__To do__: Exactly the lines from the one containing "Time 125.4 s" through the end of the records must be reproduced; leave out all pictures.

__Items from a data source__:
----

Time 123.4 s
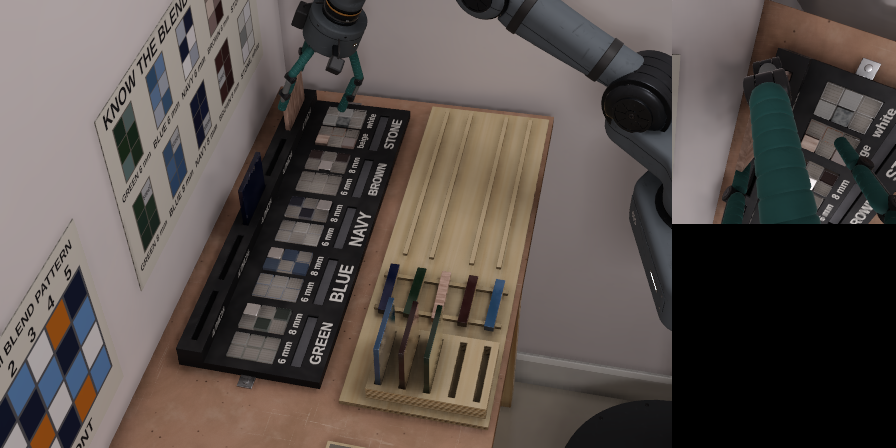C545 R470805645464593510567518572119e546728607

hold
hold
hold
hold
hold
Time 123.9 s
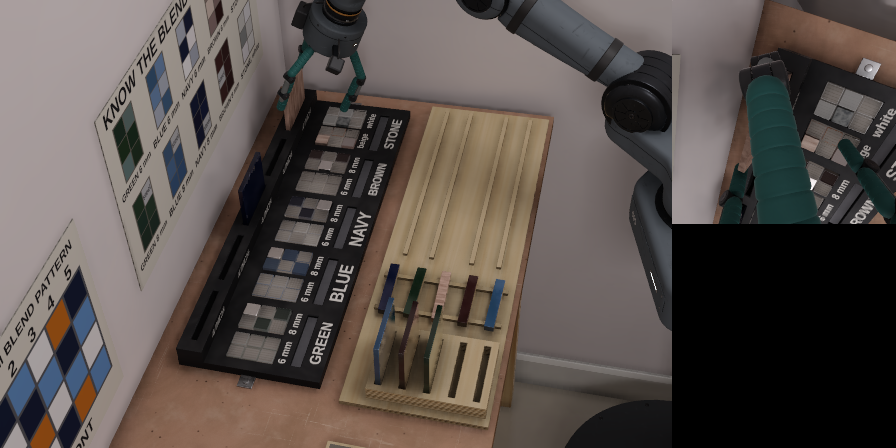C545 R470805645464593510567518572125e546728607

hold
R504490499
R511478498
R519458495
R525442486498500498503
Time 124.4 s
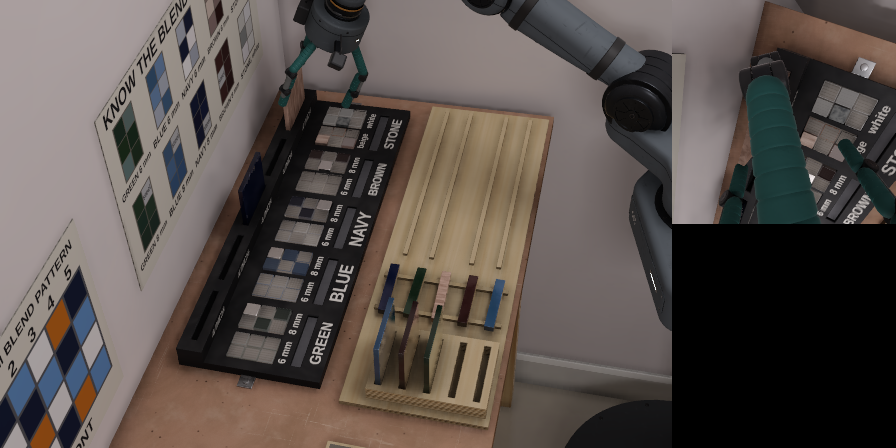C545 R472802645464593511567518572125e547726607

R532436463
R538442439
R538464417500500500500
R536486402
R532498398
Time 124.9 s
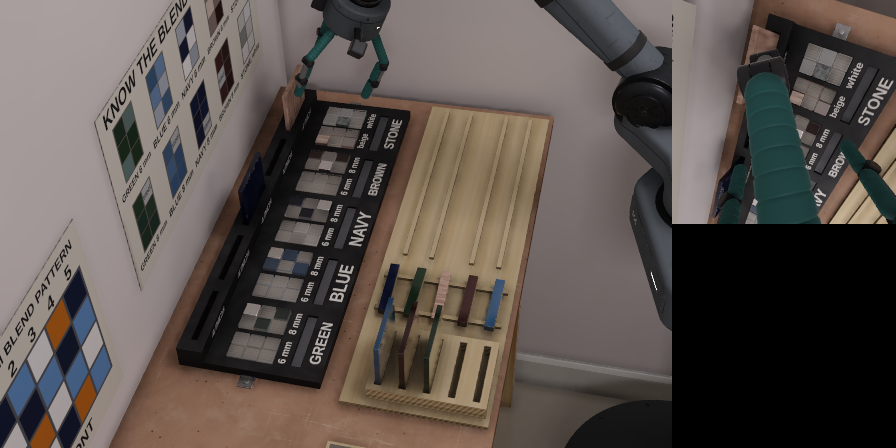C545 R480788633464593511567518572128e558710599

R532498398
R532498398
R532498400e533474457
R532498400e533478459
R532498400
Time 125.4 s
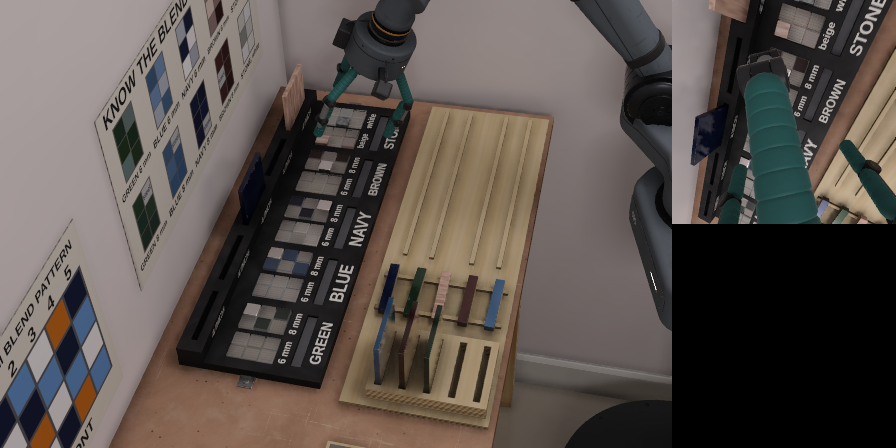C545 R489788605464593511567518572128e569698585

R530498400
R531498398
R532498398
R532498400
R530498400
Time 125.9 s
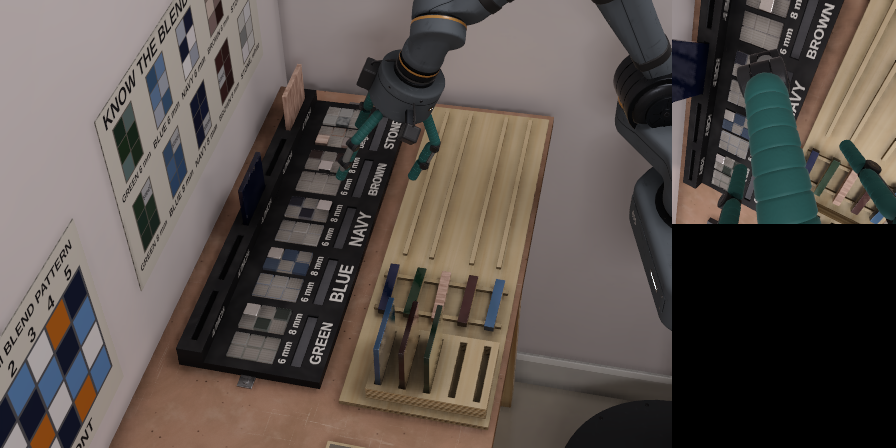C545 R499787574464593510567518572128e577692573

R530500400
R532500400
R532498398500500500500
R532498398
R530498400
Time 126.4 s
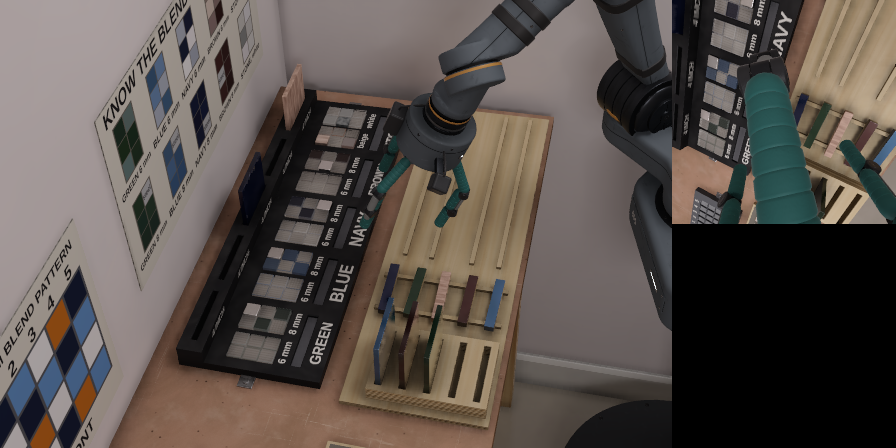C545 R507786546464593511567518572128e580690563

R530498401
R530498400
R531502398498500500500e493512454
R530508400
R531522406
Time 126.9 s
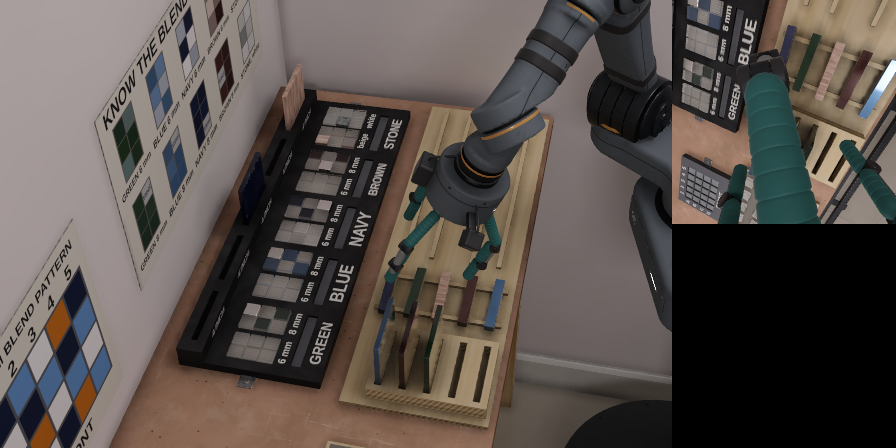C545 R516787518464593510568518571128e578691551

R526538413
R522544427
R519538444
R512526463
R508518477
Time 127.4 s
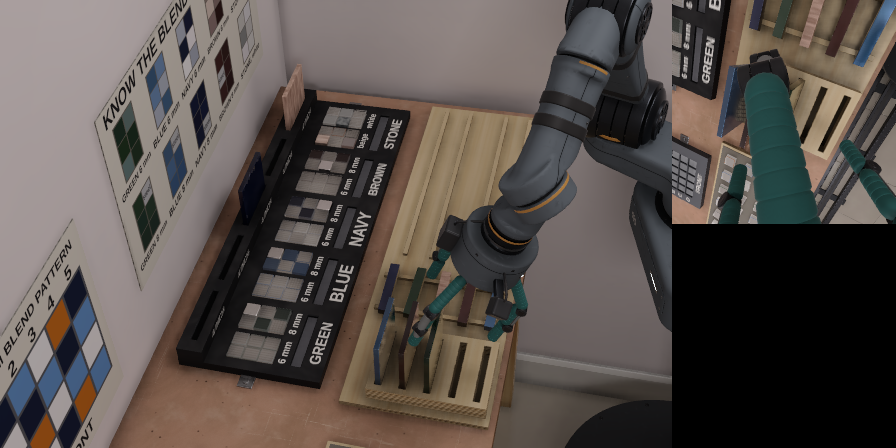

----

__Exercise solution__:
Time 125.4 s
C545 R489788605464593511567518572128e569698585

R530498400
R531498398
R532498398
R532498400
R530498400
Time 125.9 s
C545 R499787574464593510567518572128e577692573

R530500400
R532500400
R532498398500500500500
R532498398
R530498400
Time 126.4 s
C545 R507786546464593511567518572128e580690563

R530498401
R530498400
R531502398498500500500e493512454
R530508400
R531522406
Time 126.9 s
C545 R516787518464593510568518571128e578691551

R526538413
R522544427
R519538444
R512526463
R508518477
Time 127.4 s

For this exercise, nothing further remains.